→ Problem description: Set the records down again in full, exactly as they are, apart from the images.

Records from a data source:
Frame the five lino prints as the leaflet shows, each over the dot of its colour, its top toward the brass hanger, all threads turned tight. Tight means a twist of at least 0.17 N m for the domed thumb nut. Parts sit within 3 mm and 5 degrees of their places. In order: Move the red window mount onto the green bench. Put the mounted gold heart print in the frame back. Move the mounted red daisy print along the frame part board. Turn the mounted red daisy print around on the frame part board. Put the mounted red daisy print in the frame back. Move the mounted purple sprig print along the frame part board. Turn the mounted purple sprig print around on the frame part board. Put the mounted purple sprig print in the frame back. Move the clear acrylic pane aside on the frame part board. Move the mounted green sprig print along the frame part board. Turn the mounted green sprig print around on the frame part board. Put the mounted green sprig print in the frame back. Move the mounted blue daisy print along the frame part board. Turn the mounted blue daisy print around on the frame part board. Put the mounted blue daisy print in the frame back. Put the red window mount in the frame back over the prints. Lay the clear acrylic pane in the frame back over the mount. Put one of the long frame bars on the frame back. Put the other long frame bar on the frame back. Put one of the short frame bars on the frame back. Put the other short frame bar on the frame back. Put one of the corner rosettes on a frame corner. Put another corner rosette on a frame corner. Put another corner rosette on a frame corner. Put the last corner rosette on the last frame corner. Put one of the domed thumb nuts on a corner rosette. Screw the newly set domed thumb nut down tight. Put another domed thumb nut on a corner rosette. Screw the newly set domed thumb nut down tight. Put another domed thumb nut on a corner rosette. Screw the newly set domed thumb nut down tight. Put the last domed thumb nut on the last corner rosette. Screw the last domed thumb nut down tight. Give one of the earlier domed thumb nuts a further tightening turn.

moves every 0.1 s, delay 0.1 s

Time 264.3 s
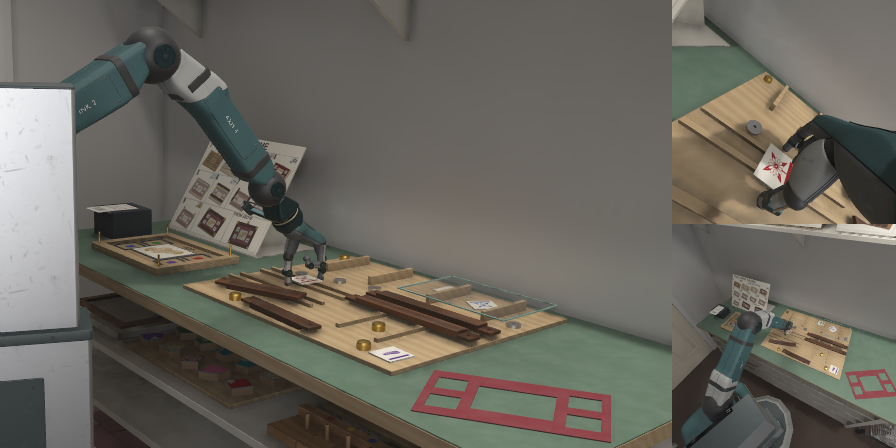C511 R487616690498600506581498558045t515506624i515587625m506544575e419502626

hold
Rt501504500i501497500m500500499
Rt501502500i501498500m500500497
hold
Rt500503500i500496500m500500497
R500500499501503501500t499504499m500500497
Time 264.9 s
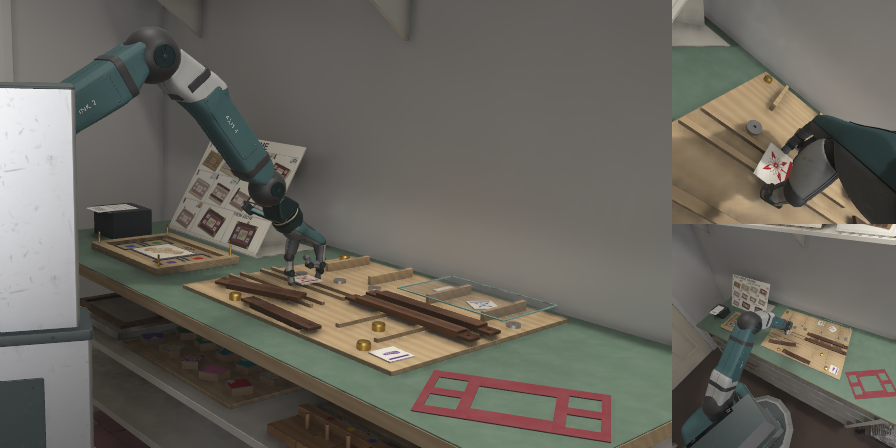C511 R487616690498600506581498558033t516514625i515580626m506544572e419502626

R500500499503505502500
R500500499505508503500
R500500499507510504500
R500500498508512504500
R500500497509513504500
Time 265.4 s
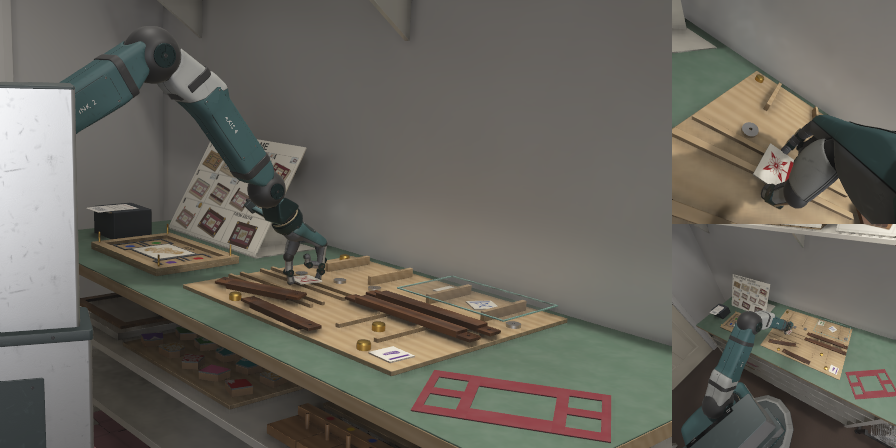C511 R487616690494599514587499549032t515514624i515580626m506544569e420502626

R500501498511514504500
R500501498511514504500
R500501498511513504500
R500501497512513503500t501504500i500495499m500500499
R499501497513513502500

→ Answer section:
Frame the five lino prints as the leaflet shows, each over the dot of its colour, its top toward the brass hanger, all threads turned tight. Tight means a twist of at least 0.17 N m for the domed thumb nut. Parts sit within 3 mm and 5 degrees of their places. In order: Move the red window mount onto the green bench. Put the mounted gold heart print in the frame back. Move the mounted red daisy print along the frame part board. Turn the mounted red daisy print around on the frame part board. Put the mounted red daisy print in the frame back. Move the mounted purple sprig print along the frame part board. Turn the mounted purple sprig print around on the frame part board. Put the mounted purple sprig print in the frame back. Move the clear acrylic pane aside on the frame part board. Move the mounted green sprig print along the frame part board. Turn the mounted green sprig print around on the frame part board. Put the mounted green sprig print in the frame back. Move the mounted blue daisy print along the frame part board. Turn the mounted blue daisy print around on the frame part board. Put the mounted blue daisy print in the frame back. Put the red window mount in the frame back over the prints. Lay the clear acrylic pane in the frame back over the mount. Put one of the long frame bars on the frame back. Put the other long frame bar on the frame back. Put one of the short frame bars on the frame back. Put the other short frame bar on the frame back. Put one of the corner rosettes on a frame corner. Put another corner rosette on a frame corner. Put another corner rosette on a frame corner. Put the last corner rosette on the last frame corner. Put one of the domed thumb nuts on a corner rosette. Screw the newly set domed thumb nut down tight. Put another domed thumb nut on a corner rosette. Screw the newly set domed thumb nut down tight. Put another domed thumb nut on a corner rosette. Screw the newly set domed thumb nut down tight. Put the last domed thumb nut on the last corner rosette. Screw the last domed thumb nut down tight. Give one of the earlier domed thumb nuts a further tightening turn.

moves every 0.1 s, delay 0.1 s

Time 264.3 s
C511 R487616690498600506581498558045t515506624i515587625m506544575e419502626

hold
Rt501504500i501497500m500500499
Rt501502500i501498500m500500497
hold
Rt500503500i500496500m500500497
R500500499501503501500t499504499m500500497
Time 264.9 s
C511 R487616690498600506581498558033t516514625i515580626m506544572e419502626

R500500499503505502500
R500500499505508503500
R500500499507510504500
R500500498508512504500
R500500497509513504500
Time 265.4 s
C511 R487616690494599514587499549032t515514624i515580626m506544569e420502626

R500501498511514504500
R500501498511514504500
R500501498511513504500
R500501497512513503500t501504500i500495499m500500499
R499501497513513502500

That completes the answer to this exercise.